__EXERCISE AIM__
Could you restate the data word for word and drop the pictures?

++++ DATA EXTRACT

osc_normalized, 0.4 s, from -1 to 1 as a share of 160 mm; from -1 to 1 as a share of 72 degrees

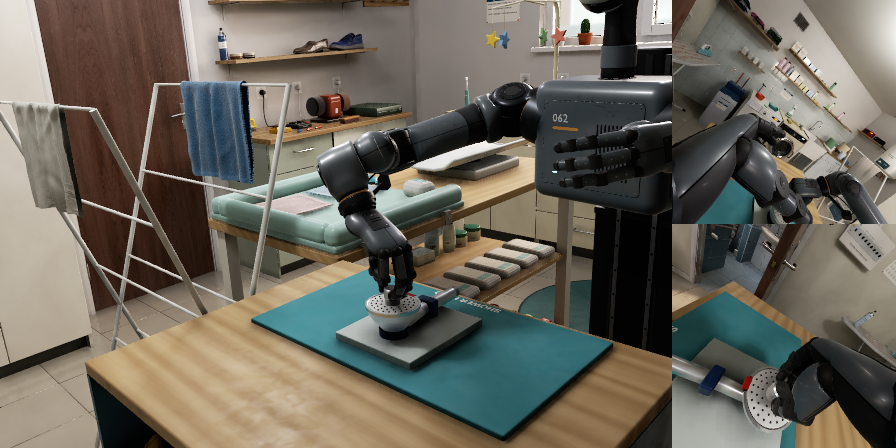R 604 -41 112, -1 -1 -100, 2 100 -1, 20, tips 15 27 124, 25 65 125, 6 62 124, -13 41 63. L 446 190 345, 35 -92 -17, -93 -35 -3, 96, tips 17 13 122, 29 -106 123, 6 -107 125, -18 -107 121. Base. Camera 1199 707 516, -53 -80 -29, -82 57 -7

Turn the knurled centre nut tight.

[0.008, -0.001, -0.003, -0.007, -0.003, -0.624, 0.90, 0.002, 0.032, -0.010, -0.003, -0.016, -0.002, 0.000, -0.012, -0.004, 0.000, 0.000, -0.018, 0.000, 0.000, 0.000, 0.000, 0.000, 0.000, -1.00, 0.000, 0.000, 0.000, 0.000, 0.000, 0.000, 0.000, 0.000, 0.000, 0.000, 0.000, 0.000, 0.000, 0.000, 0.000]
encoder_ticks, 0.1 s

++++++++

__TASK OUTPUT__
osc_normalized, 0.4 s, from -1 to 1 as a share of 160 mm; from -1 to 1 as a share of 72 degrees

R 604 -41 112, -1 -1 -100, 2 100 -1, 20, tips 15 27 124, 25 65 125, 6 62 124, -13 41 63. L 446 190 345, 35 -92 -17, -93 -35 -3, 96, tips 17 13 122, 29 -106 123, 6 -107 125, -18 -107 121. Base. Camera 1199 707 516, -53 -80 -29, -82 57 -7

Turn the knurled centre nut tight.

[0.008, -0.001, -0.003, -0.007, -0.003, -0.624, 0.90, 0.002, 0.032, -0.010, -0.003, -0.016, -0.002, 0.000, -0.012, -0.004, 0.000, 0.000, -0.018, 0.000, 0.000, 0.000, 0.000, 0.000, 0.000, -1.00, 0.000, 0.000, 0.000, 0.000, 0.000, 0.000, 0.000, 0.000, 0.000, 0.000, 0.000, 0.000, 0.000, 0.000, 0.000]
encoder_ticks, 0.1 s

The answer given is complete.